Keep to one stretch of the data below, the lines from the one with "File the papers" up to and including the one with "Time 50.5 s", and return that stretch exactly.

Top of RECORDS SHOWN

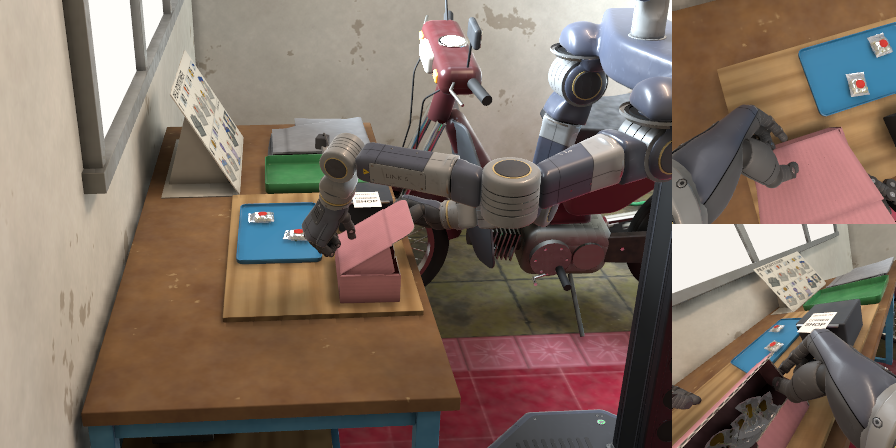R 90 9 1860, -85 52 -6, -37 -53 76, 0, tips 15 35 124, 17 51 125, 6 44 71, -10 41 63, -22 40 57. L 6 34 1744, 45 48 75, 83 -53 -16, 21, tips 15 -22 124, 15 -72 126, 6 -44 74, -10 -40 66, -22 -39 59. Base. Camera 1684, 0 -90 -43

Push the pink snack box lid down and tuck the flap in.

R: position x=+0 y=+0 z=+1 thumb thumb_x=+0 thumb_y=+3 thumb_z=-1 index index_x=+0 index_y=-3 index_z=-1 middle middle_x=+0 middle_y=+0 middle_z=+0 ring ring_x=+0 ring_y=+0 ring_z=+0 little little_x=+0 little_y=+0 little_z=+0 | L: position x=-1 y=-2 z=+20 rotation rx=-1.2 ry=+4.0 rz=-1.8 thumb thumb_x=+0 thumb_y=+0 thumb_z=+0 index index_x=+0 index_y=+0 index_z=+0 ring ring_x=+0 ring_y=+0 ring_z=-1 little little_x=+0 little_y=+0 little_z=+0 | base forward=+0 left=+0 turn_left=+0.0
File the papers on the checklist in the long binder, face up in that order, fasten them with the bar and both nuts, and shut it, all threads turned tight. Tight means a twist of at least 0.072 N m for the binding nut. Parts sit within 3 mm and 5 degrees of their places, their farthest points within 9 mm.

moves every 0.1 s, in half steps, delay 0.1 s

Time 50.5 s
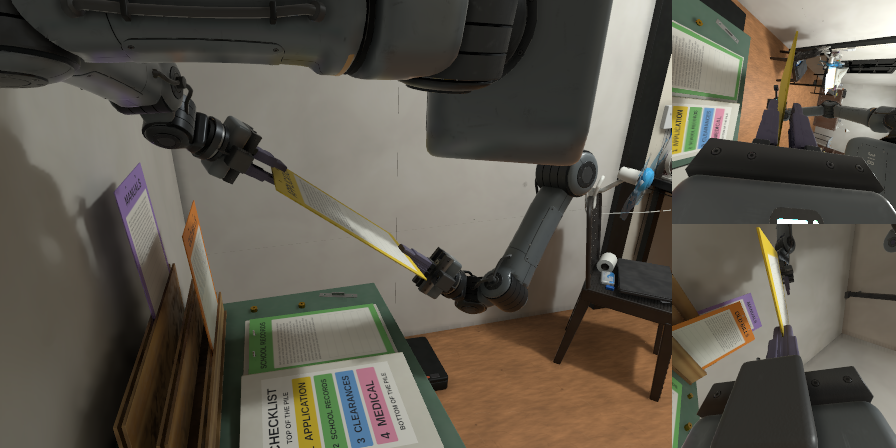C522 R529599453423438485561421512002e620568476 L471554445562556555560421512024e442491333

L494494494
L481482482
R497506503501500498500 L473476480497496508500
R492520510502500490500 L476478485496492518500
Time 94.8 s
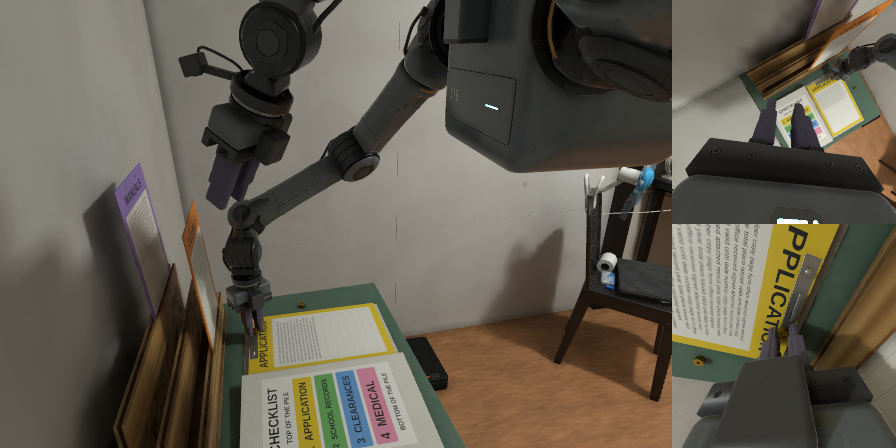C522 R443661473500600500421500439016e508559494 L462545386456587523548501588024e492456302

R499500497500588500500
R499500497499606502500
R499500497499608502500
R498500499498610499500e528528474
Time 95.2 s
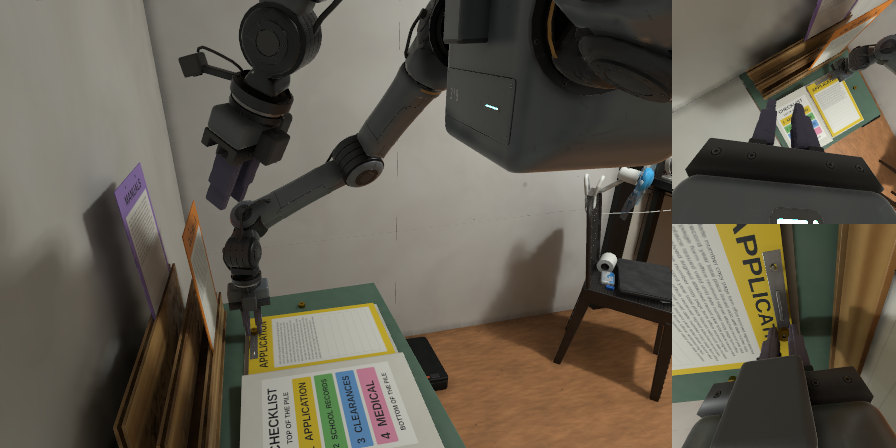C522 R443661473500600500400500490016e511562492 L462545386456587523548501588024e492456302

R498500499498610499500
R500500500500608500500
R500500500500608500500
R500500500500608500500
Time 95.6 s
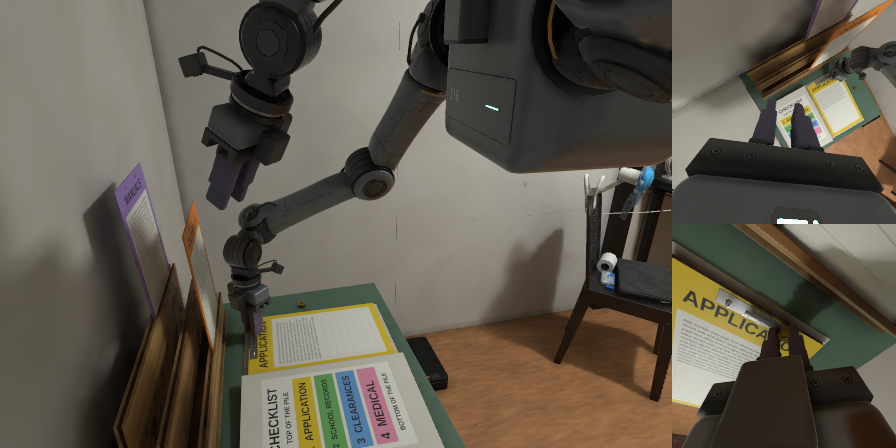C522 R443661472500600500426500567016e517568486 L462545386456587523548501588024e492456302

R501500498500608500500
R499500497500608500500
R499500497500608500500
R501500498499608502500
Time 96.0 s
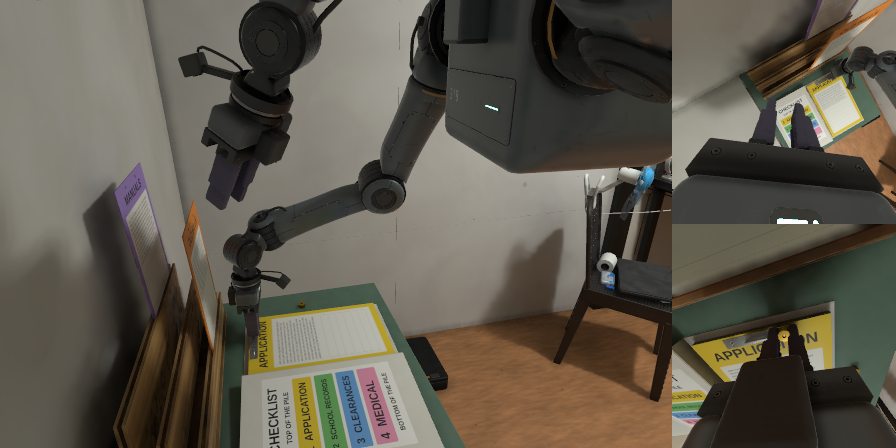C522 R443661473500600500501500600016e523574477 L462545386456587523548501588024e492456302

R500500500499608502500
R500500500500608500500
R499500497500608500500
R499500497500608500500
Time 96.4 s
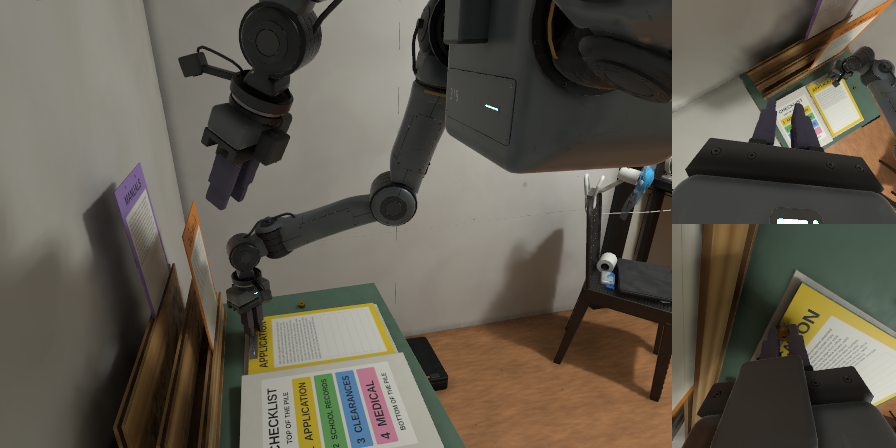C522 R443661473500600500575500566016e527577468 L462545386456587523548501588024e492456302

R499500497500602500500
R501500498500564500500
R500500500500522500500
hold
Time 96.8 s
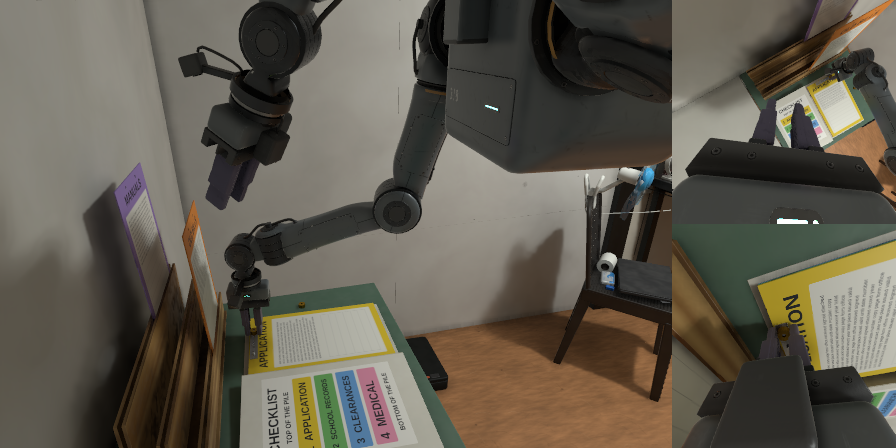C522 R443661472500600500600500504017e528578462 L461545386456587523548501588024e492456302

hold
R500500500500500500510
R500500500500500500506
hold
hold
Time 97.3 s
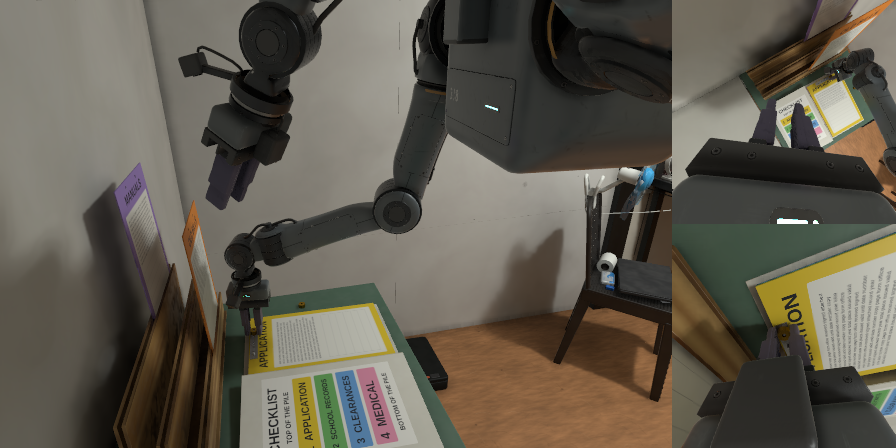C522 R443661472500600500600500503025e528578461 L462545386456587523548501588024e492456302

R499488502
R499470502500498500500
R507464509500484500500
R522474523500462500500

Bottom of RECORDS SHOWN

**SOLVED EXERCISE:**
File the papers on the checklist in the long binder, face up in that order, fasten them with the bar and both nuts, and shut it, all threads turned tight. Tight means a twist of at least 0.072 N m for the binding nut. Parts sit within 3 mm and 5 degrees of their places, their farthest points within 9 mm.

moves every 0.1 s, in half steps, delay 0.1 s

Time 50.5 s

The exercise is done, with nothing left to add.